Can bacteria grow in demineralized water?

The quality is decisive

In addition to the European Pharmacopoeia, the requirements of the Drinking Water Ordinance also have a decisive influence on the quality of the pharmaceutically used water, since drinking water can be used as a raw material for the production of the water qualities mentioned in the Ph. Here, requirements are made with regard to the microbiological and chemical quality, for example the absence of pathogens, limit values ​​for heavy metals, biocides and other known toxic substances. However, the investigation of the microbial contamination of drinking water is carried out on a different agar than that prescribed for pharmaceutical purposes. The recovery of germs is significantly lower with the agar used in drinking water analysis. Therefore, limit values ​​and test results from this area cannot be directly compared (9).

Manufacture of water for pharmaceutical purposes

The importance of water in pharmaceutical production is expressed not least in the fact that both the European Medicines Agency (EMA) and the World Health Organization (WHO) comprehensively regulate the production, quality and use of pharmaceutically used water in guidelines (8, 11 , 12).

As a raw material for the production of purified water or WFI, the Ph. Eur. Allows drinking water, the quality of which is regulated in Germany by the Drinking Water Ordinance. Purified water can be produced by means of distillation, ion exchange processes, reverse osmosis or other suitable processes. Only distillation is allowed for the production of Aqua ad iniectabilia (1, 2).

Distillation: The basic principle of distillation is the evaporation of water and the condensation of the water vapor in a separate vessel. During this process, aerosols are always created that carry away non-volatile components such as salts, organic compounds or microorganisms from the raw water. Therefore, the requirement for apparatus for the production of WFI that entrainment of droplets must be avoided, for example through so-called baffles in the still, on which small droplets are deposited. Overall, distillation is an energy and cooling water-intensive process. In larger technical systems, heat exchangers and compressors are therefore used to save energy and cooling water.

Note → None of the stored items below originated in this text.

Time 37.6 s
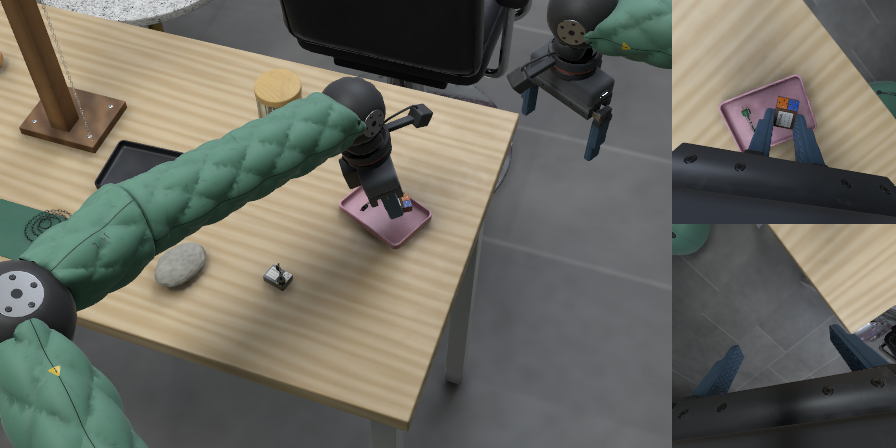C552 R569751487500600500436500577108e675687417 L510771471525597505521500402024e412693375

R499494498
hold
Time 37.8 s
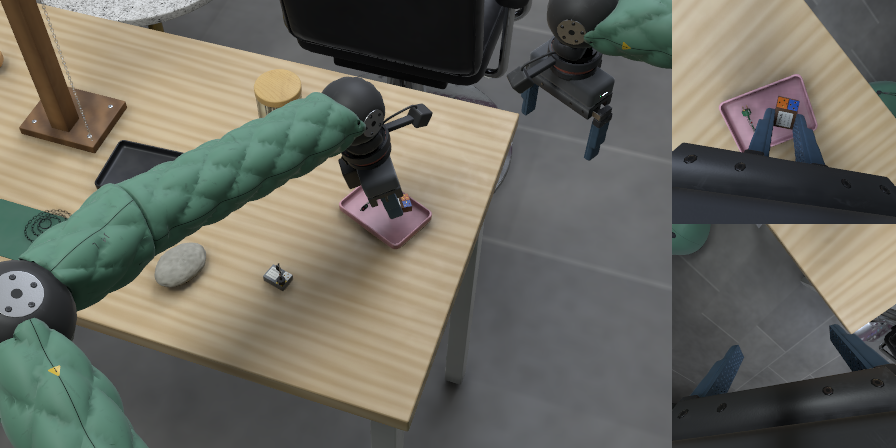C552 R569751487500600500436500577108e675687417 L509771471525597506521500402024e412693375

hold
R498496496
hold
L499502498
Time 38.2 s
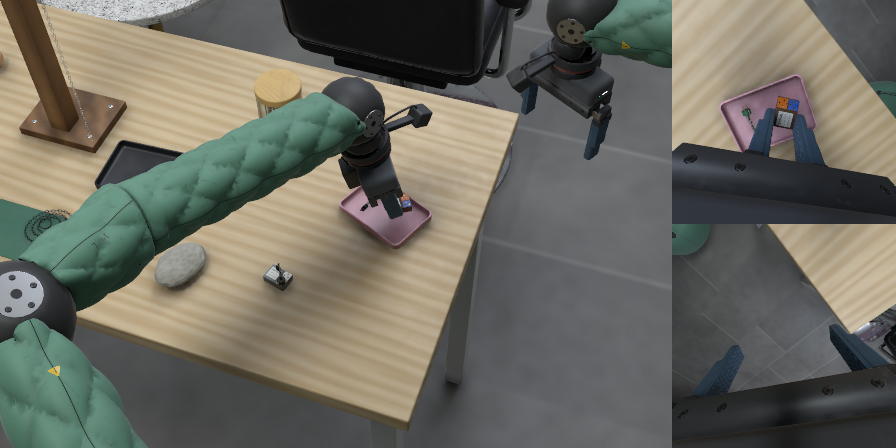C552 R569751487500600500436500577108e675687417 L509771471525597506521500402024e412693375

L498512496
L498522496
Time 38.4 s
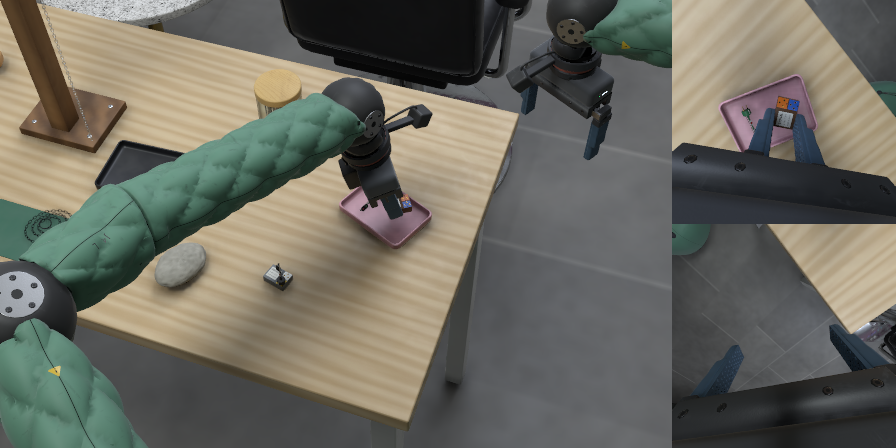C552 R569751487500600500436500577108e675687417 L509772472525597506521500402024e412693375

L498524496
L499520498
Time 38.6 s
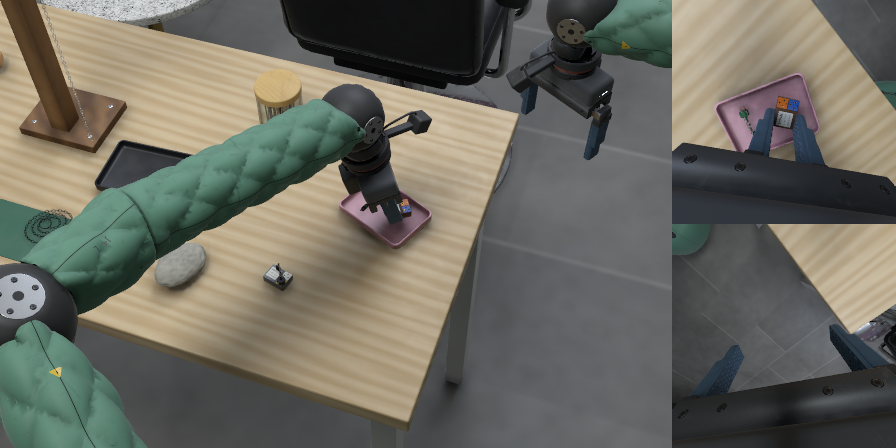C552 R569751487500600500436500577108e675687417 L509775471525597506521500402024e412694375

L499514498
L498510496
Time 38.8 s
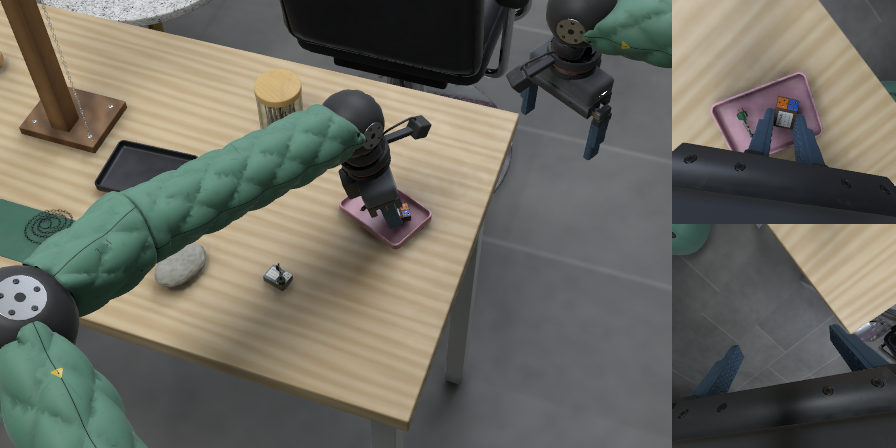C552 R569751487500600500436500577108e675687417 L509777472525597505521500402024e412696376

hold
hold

In general, very good water quality can be produced by means of distillation. By heating it, almost germ-free water can be produced. It is important - especially for small-scale production in pharmacy laboratories - to collect the distillate in a sterile or low-germ storage container in order to avoid unnecessary decanting processes and the associated risks of contamination (2, 6).

Ion exchanger: Ion exchange processes are common methods for the production of aqua purificata. Here, the ionic components of the water on cation and anion exchange resins against hydrogen (H.+) and hydroxyl ions (OH), which react with each other to form water. This results in demineralization, but no removal of organic substances.

The resulting water quality can be recorded using conductivity measurement as an in-process or final control. In addition to ionic components, organic impurities (total organic carbon, TOC) must also be removed in order to comply with the pharmacopoeia requirements for aqua purificata. Through photo-oxidation, in which ozone is generated by UV radiation (100 to 400 nm), organic material can be converted completely into CO2 and H2O are oxidized.

Water from ion exchange systems is generally to be viewed as microbially critical, as there are no germicidal processes during production. Ion exchange resins are organic polymers with a porous and very large surface. This offers microorganisms simple opportunities to establish themselves and build up biofilms. In addition, the water flowing through is at room temperature and carries organic substances with it that can serve as a nutrient base. In short: ideal conditions for the growth of microorganisms. Therefore, water from ion exchangers must be pretreated before use. This can be done by filtration through a bacteria-retaining filter with a nominal pore size of maximum 0.22 µm or by boiling for at least five minutes.

It should be noted that killing viable microorganisms by boiling does not improve the endotoxin content, since bacterial endotoxins in particular are usually stable up to 250 ° C. Endotoxins act as pyrogens and, when administered parenterally, can lead to fever reactions and sepsis, even in very small amounts. They mostly belong to the group of lipopolysaccharides, which are components of the cell walls of gram-negative bacteria. Other materials, for example plastic components, can also have a pyrogenic effect. For parenterals in particular, it is essential to limit pyrogens and to use WFI (1, 6).

Reverse or reverse osmosis: Reverse osmosis is also used to produce aqua purificata. The principle: two chambers are separated from each other by a semipermeable membrane that is only permeable to water molecules. If pressure is built up on the side of the chamber in which the raw water is located, the water molecules diffuse through the membrane into the area that collects the pure water.